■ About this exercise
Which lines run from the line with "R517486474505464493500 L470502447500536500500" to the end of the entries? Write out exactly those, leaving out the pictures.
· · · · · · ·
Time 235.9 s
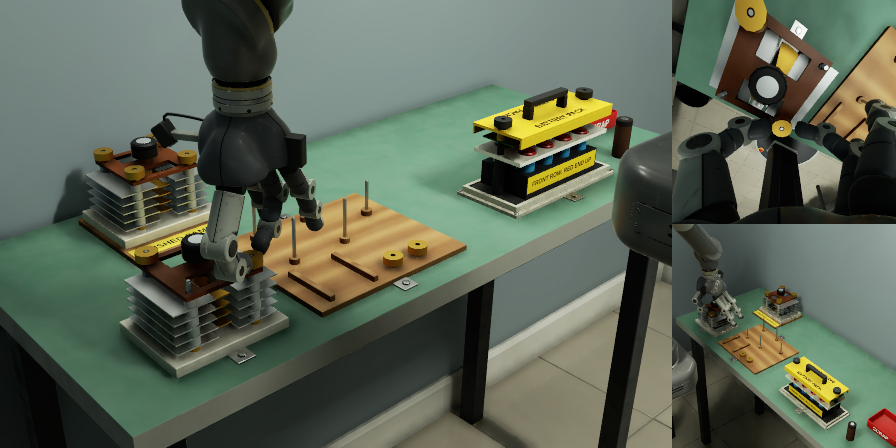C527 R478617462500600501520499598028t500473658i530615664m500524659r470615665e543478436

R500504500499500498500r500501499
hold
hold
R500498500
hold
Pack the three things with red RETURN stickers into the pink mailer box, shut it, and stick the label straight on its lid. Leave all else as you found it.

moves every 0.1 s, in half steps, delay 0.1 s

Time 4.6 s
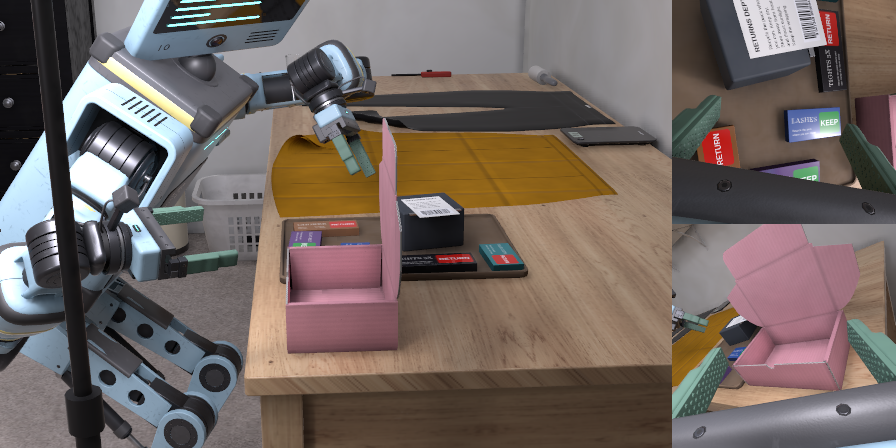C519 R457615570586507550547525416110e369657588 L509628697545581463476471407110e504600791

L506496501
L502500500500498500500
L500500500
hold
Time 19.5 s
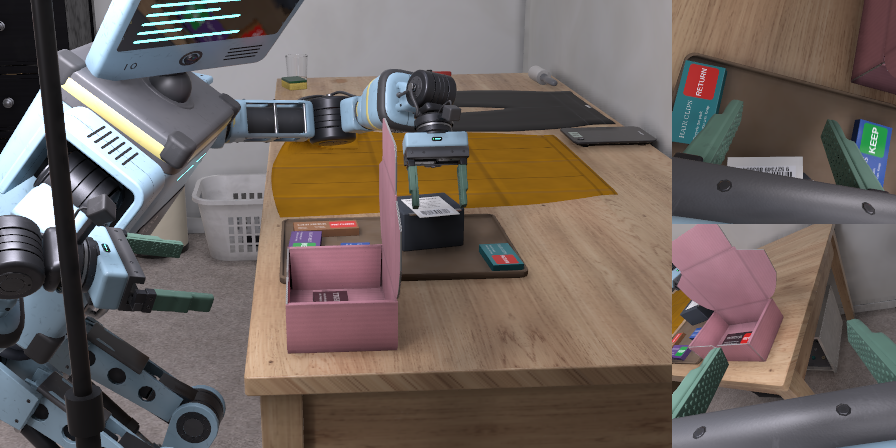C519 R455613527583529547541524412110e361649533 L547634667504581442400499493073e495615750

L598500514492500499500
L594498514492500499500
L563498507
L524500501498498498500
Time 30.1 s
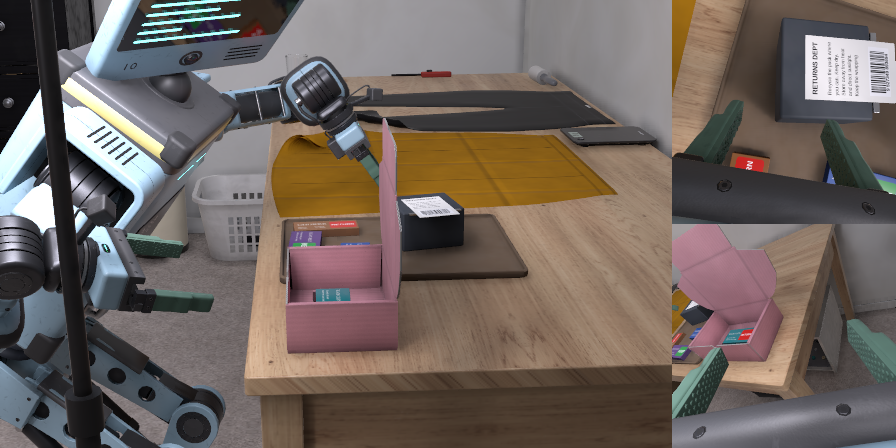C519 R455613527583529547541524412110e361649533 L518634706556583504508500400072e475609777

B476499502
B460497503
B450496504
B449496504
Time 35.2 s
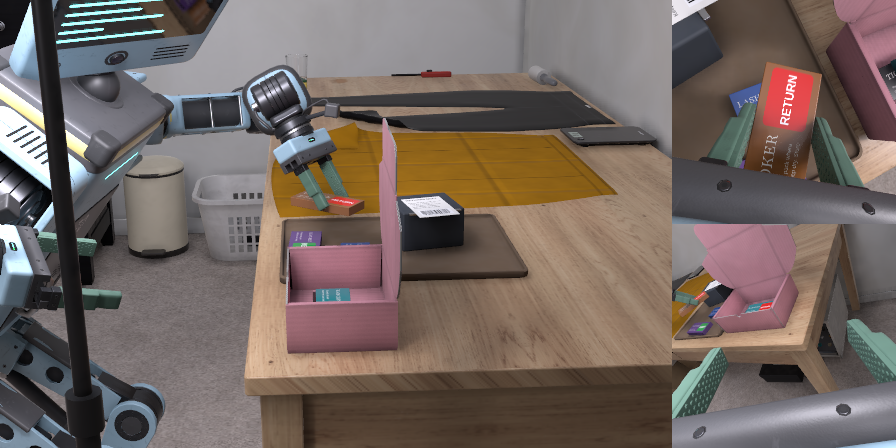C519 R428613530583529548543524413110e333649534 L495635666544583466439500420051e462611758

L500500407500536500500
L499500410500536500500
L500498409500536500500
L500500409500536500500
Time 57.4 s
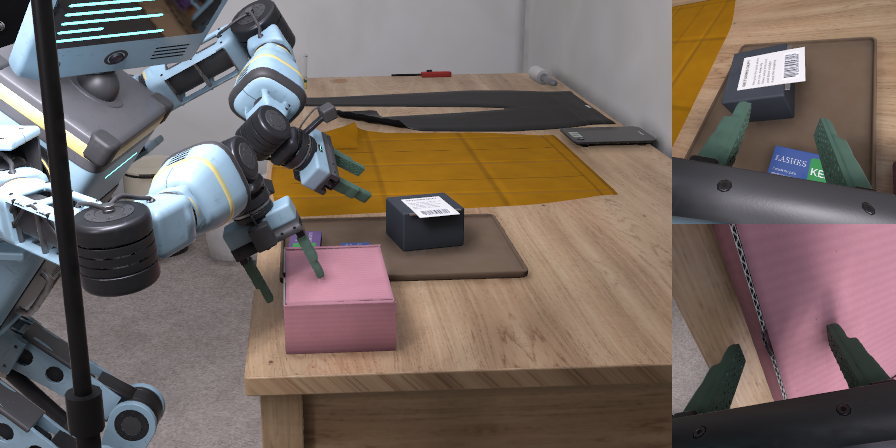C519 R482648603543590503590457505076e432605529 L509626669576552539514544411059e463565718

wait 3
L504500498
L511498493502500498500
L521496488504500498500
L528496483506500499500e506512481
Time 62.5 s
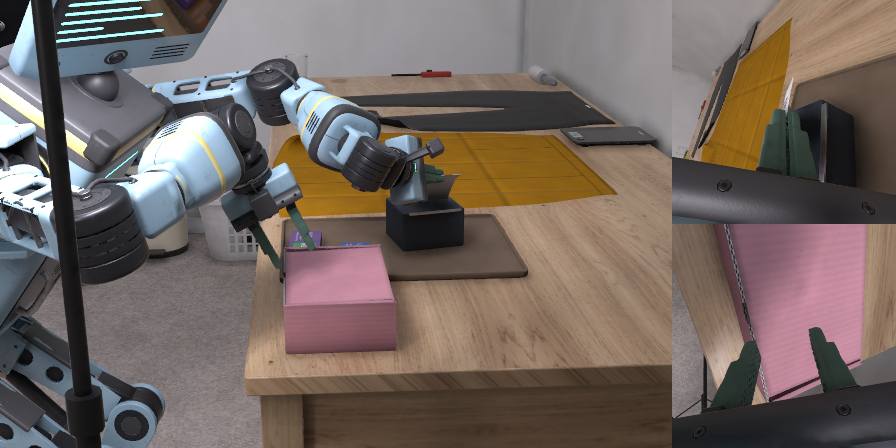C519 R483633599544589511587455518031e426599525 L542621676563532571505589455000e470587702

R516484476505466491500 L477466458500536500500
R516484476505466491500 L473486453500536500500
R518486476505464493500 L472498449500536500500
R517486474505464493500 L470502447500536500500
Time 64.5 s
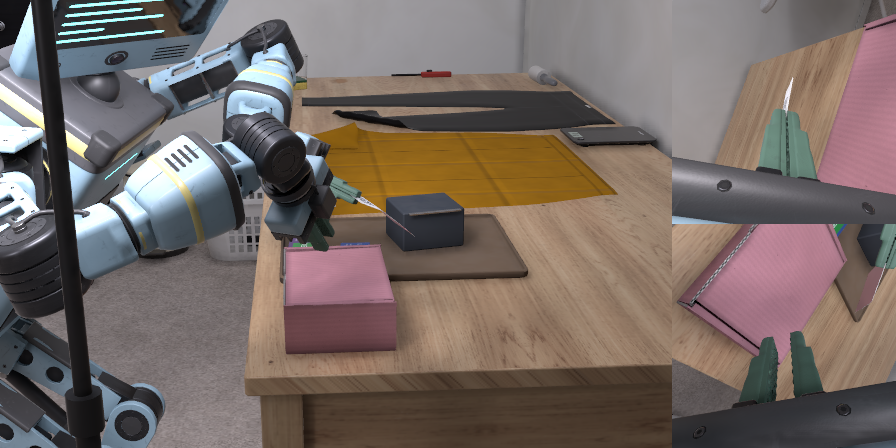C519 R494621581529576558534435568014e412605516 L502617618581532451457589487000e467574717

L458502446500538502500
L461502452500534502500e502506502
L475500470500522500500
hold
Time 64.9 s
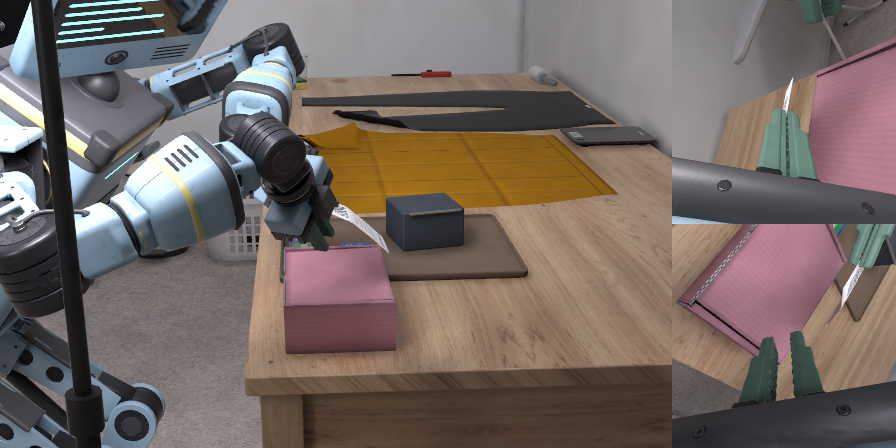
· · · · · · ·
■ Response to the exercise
R517486474505464493500 L470502447500536500500
Time 64.5 s
C519 R494621581529576558534435568014e412605516 L502617618581532451457589487000e467574717

L458502446500538502500
L461502452500534502500e502506502
L475500470500522500500
hold
Time 64.9 s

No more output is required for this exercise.